Coming soon on TOC: A look at the Cabinet changes and the implications for the next General Elections.

Why the proposed Public Order Act seems patently unnecessary

On the heels of its proposed changes to the Films Act introducing fresh restrictions on the use of political films, the government will be tabling a new Public Order Act to expand its already considerable powers for crowd control.

In explaining the move the Home Ministry argued that it was necessary to tackle “gaps in the current framework” and to update police powers for protecting “mega events” hosted by Singapore, specially the upcoming APEC meetings in November.  Yet it is difficult to recall an example of such an event being disrupted – the IMF-World Bank meetings in 2006 went by without as much as a squeak – and the only “gap” in the Home Ministry’s jurisdiction that comes readily to mind is that infamous lavatory in its detention centre near Whitley Road.

At the heart of the new Act are the so-called “move-on powers”, enabling the police to order a person to leave an area and prevent him from returning if they determine that he is about to break the law.  There seems to be little precedent to justify the introduction of such powers.  Few protesters made it past security screening and into Singapore for the IMF-World Bank meetings in 2006, and even those that did made their dissent heard in exemplary lawful fashion.  An attempted march by a tiny band led by a Singaporean opposition party was stopped by heavy police guard before it even got underway.  The police presence was thick and highly visible, and several major thoroughfares were cordoned off.  It is difficult to see how the new Act would improve on that performance. 


Moreover, the “move-on” powers are unlikely to discourage serious protesters from trying to make their point, meaning that the police are likely to be forced into arresting them anyway.  That would defeat the Ministry’s stated purpose of introducing “move-on” powers to avoid the police having to make arrests in the first place.

The Home Ministry has tried to emphasise that the possibility of a terrorist threat necessitated these new powers.  Yet the aim of the legislation is not to address terrorism but rather to clamp down on any so-called “disruption” to public order.  The link that the Ministry tries to draw between terrorism and its proposed Act is a rather spurious one: to prevent the former, the Ministry argued that its forces “cannot afford to be distracted” by “political activists, militants or mischief-makers seeking to exploit the media and political attention”.

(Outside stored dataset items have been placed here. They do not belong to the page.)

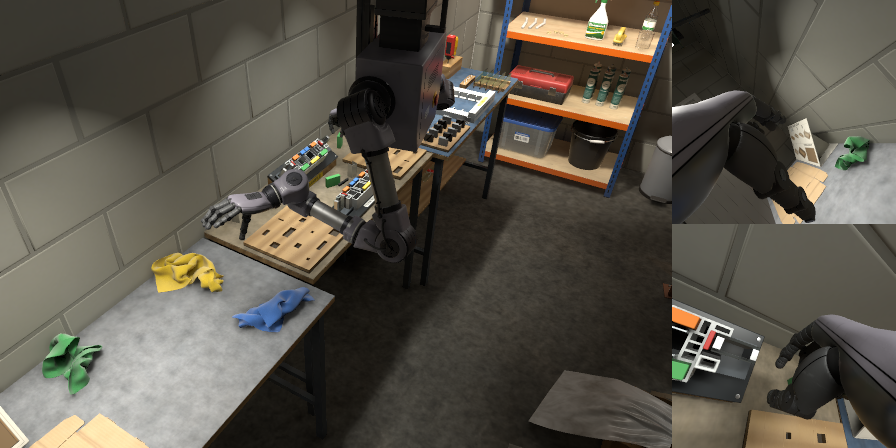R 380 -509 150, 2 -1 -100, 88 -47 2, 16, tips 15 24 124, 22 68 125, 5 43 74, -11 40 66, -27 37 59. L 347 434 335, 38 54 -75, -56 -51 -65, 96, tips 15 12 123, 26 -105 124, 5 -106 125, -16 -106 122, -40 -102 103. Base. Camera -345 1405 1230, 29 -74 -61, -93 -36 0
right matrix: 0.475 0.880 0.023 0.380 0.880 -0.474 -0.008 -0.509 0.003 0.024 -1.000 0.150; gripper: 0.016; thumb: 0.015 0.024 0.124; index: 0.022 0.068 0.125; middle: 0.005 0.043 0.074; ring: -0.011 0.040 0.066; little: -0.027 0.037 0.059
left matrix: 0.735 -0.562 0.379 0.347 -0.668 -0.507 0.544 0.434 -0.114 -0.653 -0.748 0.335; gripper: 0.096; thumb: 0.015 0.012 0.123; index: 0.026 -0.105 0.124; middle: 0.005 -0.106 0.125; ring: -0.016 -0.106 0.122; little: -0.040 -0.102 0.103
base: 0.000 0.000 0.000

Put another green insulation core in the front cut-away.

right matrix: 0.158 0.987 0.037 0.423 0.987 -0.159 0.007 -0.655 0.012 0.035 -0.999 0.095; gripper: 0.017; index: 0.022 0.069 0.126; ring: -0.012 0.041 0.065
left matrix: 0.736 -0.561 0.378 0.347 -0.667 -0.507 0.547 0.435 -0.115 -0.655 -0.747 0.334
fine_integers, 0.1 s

The only bit in the proposed Act that seems justifiable is that which prohibits events being filmed if this might jeopardise operations or the safety of security forces.  This is a change aimed squarely at addressing concerns following the Mumbai attacks of November 2008 where terrorists kept abreast of police operations by watching live media coverage of events on television.  That said, such a provision might sit more comfortably in anti-terrorism legislation than in the current Bill.

In any case, the critical consideration is whether the government can be counted on to exercise its new powers judiciously.  In this regard the Ministry’s attempt to validate the new Act by invoking the example of Australia’s “move-on” powers is specious – it neglects the fact that Australia’s strong tradition of civil liberties makes it far less likely that such powers would be abused or politicised. 

It is instructive to note that the last time Singapore had a major demonstration was in 1988 when the country’s main trade union (which is practically run by the ruling party) organised one against alleged American interference in our domestic affairs; on the other hand, opposition parties have always been denied permission for similar acts.  Given this precedent, it is not surprising that many Singaporeans are understandably wary of the government’s actual motivations behind the new Public Order Act.